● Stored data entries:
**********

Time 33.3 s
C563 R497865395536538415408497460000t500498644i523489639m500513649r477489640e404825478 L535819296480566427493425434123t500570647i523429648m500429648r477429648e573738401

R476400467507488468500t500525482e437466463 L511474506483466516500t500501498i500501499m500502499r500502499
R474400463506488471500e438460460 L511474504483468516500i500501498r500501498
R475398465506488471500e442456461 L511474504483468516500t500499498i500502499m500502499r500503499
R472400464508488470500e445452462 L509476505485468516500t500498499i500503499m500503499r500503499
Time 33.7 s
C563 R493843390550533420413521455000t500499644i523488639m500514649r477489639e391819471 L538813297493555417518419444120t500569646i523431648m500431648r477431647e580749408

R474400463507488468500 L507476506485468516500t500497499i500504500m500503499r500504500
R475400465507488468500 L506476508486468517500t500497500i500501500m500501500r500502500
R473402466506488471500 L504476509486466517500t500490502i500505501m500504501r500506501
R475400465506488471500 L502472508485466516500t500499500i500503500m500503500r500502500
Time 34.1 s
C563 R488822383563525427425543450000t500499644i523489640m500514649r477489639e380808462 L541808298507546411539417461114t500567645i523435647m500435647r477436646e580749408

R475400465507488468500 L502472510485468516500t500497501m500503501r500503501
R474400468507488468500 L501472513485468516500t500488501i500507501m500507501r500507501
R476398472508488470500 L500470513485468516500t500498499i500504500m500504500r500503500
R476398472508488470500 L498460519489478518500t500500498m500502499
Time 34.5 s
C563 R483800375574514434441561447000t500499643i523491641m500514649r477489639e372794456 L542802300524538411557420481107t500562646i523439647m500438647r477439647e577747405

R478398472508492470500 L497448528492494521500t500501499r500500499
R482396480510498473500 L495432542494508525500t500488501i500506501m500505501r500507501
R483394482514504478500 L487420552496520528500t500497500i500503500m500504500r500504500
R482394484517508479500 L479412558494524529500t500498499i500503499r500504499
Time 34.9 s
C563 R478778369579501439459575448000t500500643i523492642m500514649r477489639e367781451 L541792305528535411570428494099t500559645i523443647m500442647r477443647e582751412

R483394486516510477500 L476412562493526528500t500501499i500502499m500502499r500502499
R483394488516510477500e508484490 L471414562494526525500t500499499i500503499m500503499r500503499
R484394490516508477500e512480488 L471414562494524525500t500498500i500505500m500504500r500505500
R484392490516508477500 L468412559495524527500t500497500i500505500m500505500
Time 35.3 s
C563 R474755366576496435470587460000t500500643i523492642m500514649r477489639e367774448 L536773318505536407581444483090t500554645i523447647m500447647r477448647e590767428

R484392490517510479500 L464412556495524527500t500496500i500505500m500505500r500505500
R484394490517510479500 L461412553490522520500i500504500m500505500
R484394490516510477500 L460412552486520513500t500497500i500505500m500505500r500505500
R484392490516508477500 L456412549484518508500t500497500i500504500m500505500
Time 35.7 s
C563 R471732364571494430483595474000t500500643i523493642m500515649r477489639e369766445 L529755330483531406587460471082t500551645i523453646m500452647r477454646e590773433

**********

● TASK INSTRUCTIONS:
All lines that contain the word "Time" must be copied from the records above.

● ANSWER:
Time 33.3 s
Time 33.7 s
Time 34.1 s
Time 34.5 s
Time 34.9 s
Time 35.3 s
Time 35.7 s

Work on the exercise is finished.